Barcelona Supercomputing Center-Centro Nacional de Supercomputación

The Barcelona Supercomputing Center-Centro Nacional de Supercomputación combines unique high-performance computing facilities and in-house top research departments on Computer, Life, and Earth sciences, and in computational applications in science and engineering. It is the main provider of public supercomputing services in Spain, coordinating the Red Española de Supercomputación and representing Spain in international initiatives such as PRACE ( The Earth Sciences (ES) Department focuses on the atmosphere-ocean-biosphere system and is structured around four groups with more than 100 researchers and support staff. Within the ES Department, the Climate Prediction Group (CPG) aims at developing a climate forecast system based on the Earth System Model EC-Earth and performs regular assessments of the system’s predictive capacity. The CPG has a long experience in seasonal-to-decadal climate prediction, which has been reflected in its active participation in 11 European and 7 national projects with a strong component on climate prediction. Of particular importance for the group was the FP7 project SPECS, led by the BSC, in which specific, innovative global forecast system experiments were coordinated to test hypotheses for the improvement of seasonal to decadal predictions.
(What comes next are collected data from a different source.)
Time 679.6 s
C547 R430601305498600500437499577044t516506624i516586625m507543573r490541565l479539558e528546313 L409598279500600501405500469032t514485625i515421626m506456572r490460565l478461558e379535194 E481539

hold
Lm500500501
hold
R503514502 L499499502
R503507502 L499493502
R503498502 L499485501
The group has been expanding its research activities of climate and carbon cycle prediction, and contributed to the development of the CMIP6 version of EC-Earth, and is now strongly contributing to the CMIP6 simulations provided by the EC-Earth consortium. The group coordinates EC-Earth’s contribution to DCPP (Decadal Climate Prediction Project) and OMIP (Ocean Model Intercomparison Project) and is one of two groups supporting EC-Earth’s participation to C4MIP (Coupled Climate-Carbon Cycle Model Intercomparison Project). The capabilities of the CPG group have lead to the BSC being designated Global Producing Center for Annual-to-Decadal Climate Prediction (GP-ADCP) by the World Meteorological Organisation (WMO) which implies producing decadal forecast quasi-operationally ( In addition, members of the group are currently testing several techniques to produce optimal initial conditions for decadal predictions of climate and the global carbon cycle.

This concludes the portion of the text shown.